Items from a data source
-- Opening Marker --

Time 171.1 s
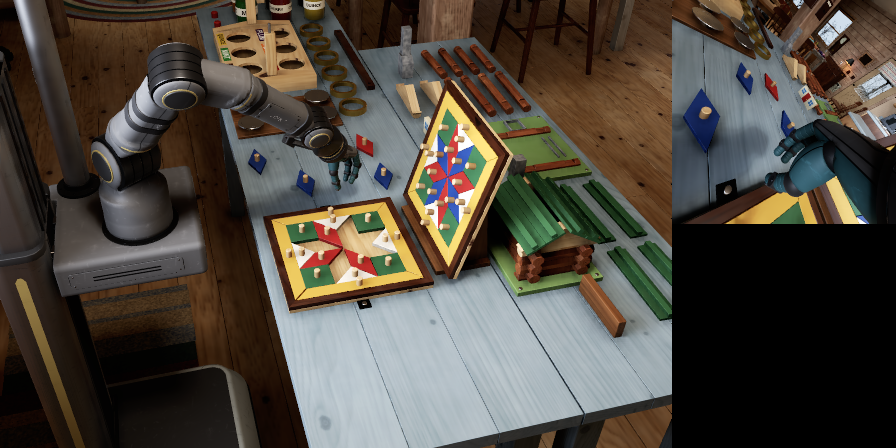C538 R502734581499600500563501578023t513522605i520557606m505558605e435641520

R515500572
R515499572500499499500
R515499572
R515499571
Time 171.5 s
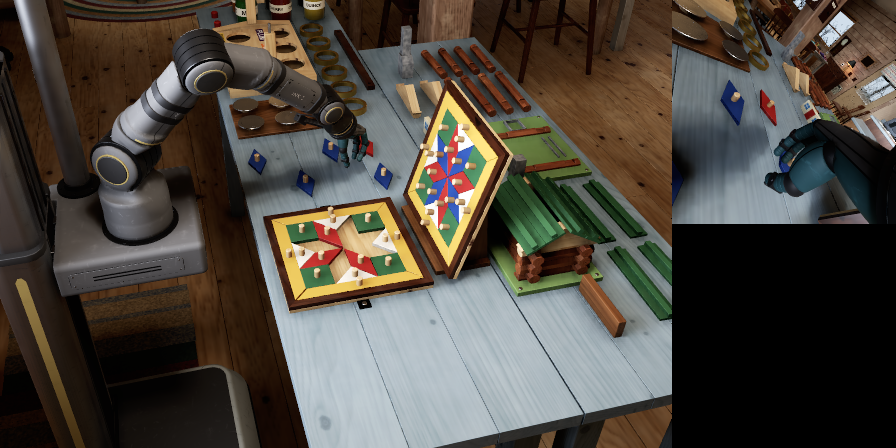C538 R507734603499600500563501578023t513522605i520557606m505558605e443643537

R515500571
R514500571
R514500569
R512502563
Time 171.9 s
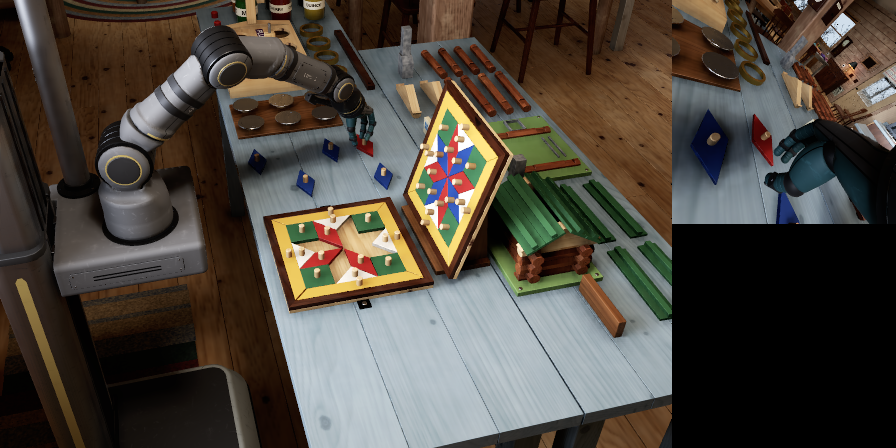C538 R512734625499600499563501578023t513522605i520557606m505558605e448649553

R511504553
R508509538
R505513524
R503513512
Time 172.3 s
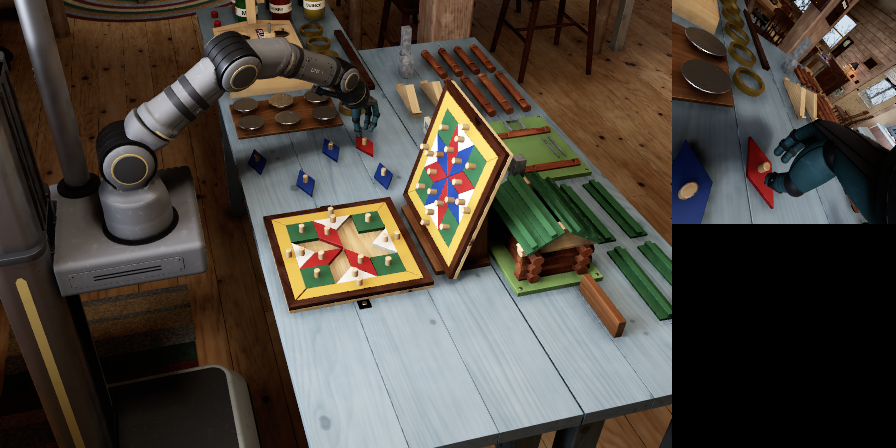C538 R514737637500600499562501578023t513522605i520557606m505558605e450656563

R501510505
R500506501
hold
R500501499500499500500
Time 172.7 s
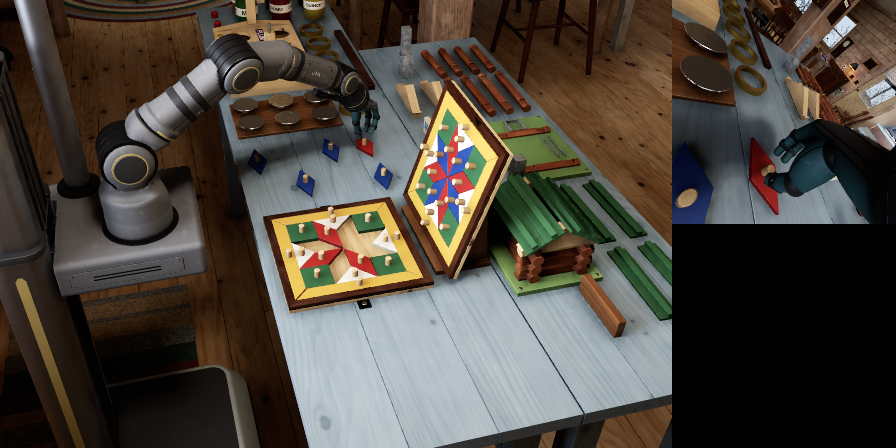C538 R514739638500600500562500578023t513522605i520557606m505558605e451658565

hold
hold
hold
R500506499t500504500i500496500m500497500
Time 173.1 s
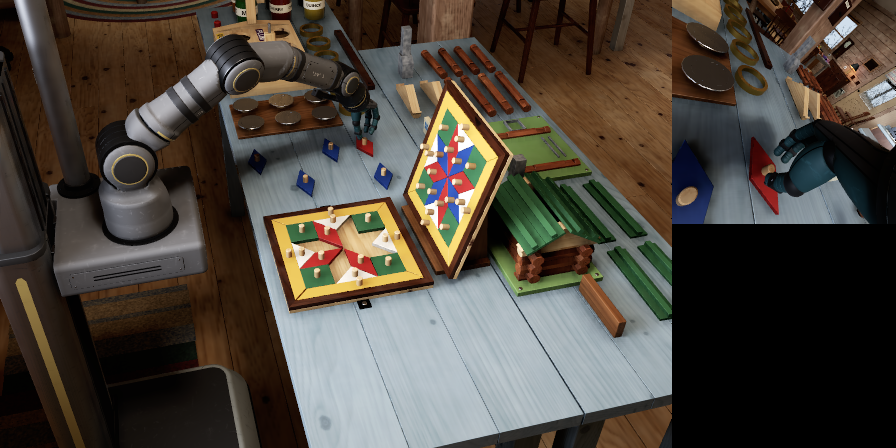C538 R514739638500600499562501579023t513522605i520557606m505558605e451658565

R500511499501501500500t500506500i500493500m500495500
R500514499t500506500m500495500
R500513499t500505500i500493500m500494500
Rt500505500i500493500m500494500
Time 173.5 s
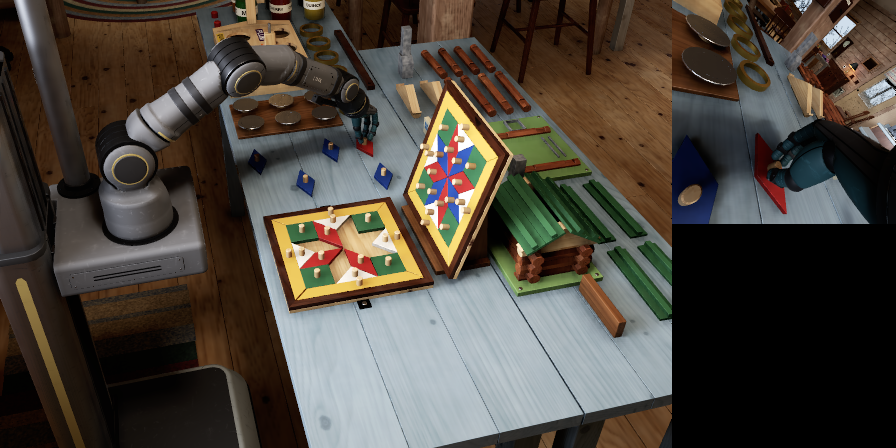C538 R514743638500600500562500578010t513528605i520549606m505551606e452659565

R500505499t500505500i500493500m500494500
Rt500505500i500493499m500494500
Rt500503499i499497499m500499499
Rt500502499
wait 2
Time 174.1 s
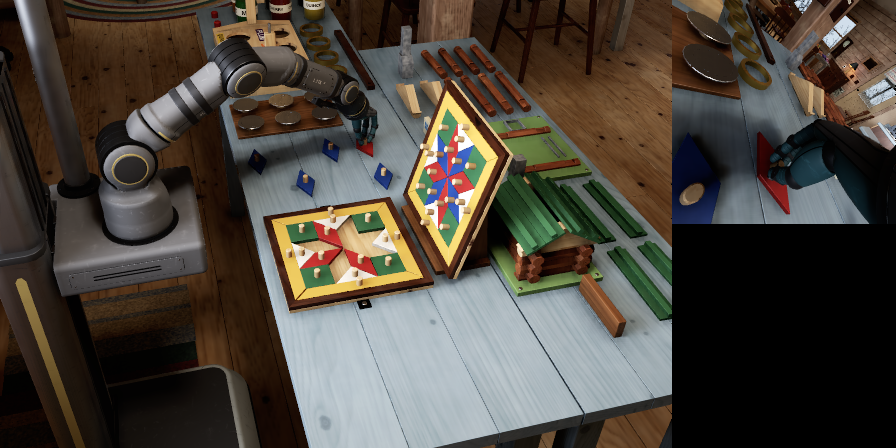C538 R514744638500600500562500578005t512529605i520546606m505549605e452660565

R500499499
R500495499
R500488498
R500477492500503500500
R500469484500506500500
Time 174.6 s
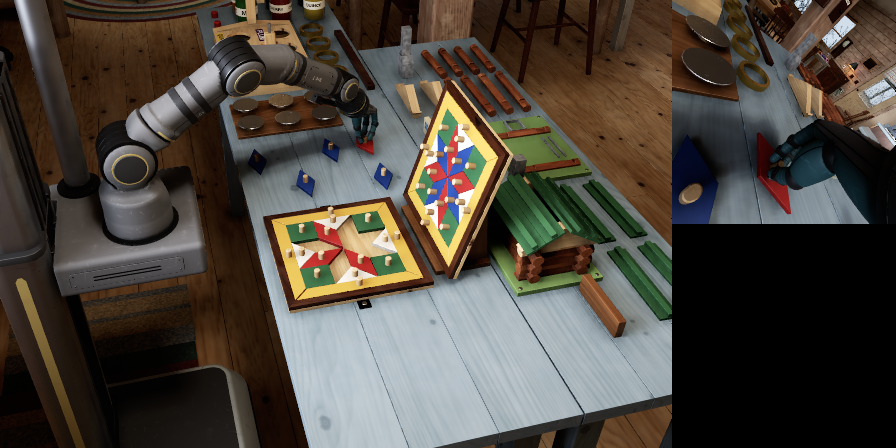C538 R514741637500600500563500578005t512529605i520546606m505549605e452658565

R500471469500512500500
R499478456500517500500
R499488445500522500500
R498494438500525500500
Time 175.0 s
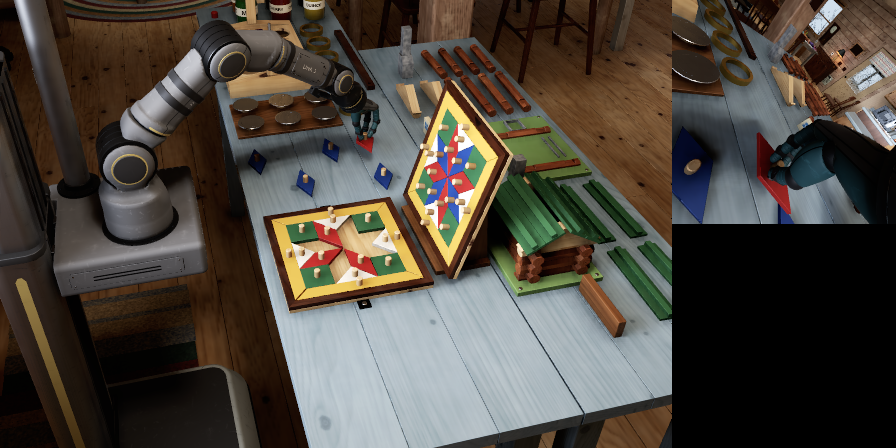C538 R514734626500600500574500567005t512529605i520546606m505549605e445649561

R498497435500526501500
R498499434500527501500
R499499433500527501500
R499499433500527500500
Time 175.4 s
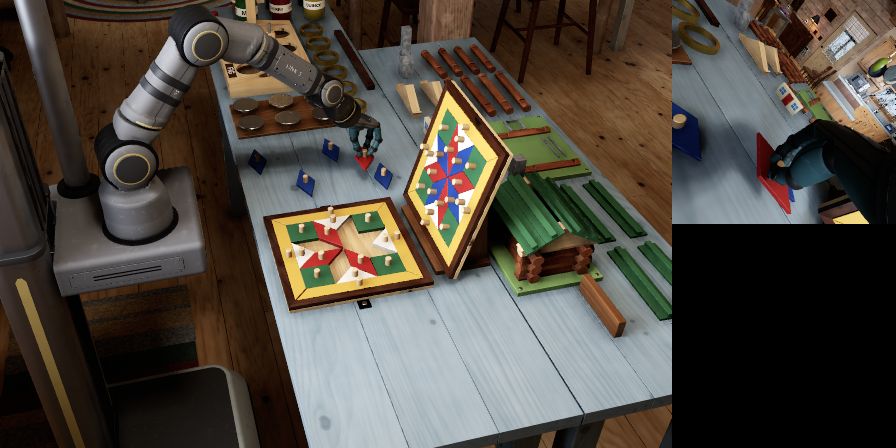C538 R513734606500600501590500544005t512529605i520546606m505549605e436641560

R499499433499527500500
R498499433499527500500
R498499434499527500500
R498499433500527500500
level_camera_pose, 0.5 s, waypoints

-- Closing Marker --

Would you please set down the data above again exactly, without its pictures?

Time 171.1 s
C538 R502734581499600500563501578023t513522605i520557606m505558605e435641520

R515500572
R515499572500499499500
R515499572
R515499571
Time 171.5 s
C538 R507734603499600500563501578023t513522605i520557606m505558605e443643537

R515500571
R514500571
R514500569
R512502563
Time 171.9 s
C538 R512734625499600499563501578023t513522605i520557606m505558605e448649553

R511504553
R508509538
R505513524
R503513512
Time 172.3 s
C538 R514737637500600499562501578023t513522605i520557606m505558605e450656563

R501510505
R500506501
hold
R500501499500499500500
Time 172.7 s
C538 R514739638500600500562500578023t513522605i520557606m505558605e451658565

hold
hold
hold
R500506499t500504500i500496500m500497500
Time 173.1 s
C538 R514739638500600499562501579023t513522605i520557606m505558605e451658565

R500511499501501500500t500506500i500493500m500495500
R500514499t500506500m500495500
R500513499t500505500i500493500m500494500
Rt500505500i500493500m500494500
Time 173.5 s
C538 R514743638500600500562500578010t513528605i520549606m505551606e452659565

R500505499t500505500i500493500m500494500
Rt500505500i500493499m500494500
Rt500503499i499497499m500499499
Rt500502499
wait 2
Time 174.1 s
C538 R514744638500600500562500578005t512529605i520546606m505549605e452660565

R500499499
R500495499
R500488498
R500477492500503500500
R500469484500506500500
Time 174.6 s
C538 R514741637500600500563500578005t512529605i520546606m505549605e452658565

R500471469500512500500
R499478456500517500500
R499488445500522500500
R498494438500525500500
Time 175.0 s
C538 R514734626500600500574500567005t512529605i520546606m505549605e445649561

R498497435500526501500
R498499434500527501500
R499499433500527501500
R499499433500527500500
Time 175.4 s
C538 R513734606500600501590500544005t512529605i520546606m505549605e436641560

R499499433499527500500
R498499433499527500500
R498499434499527500500
R498499433500527500500
level_camera_pose, 0.5 s, waypoints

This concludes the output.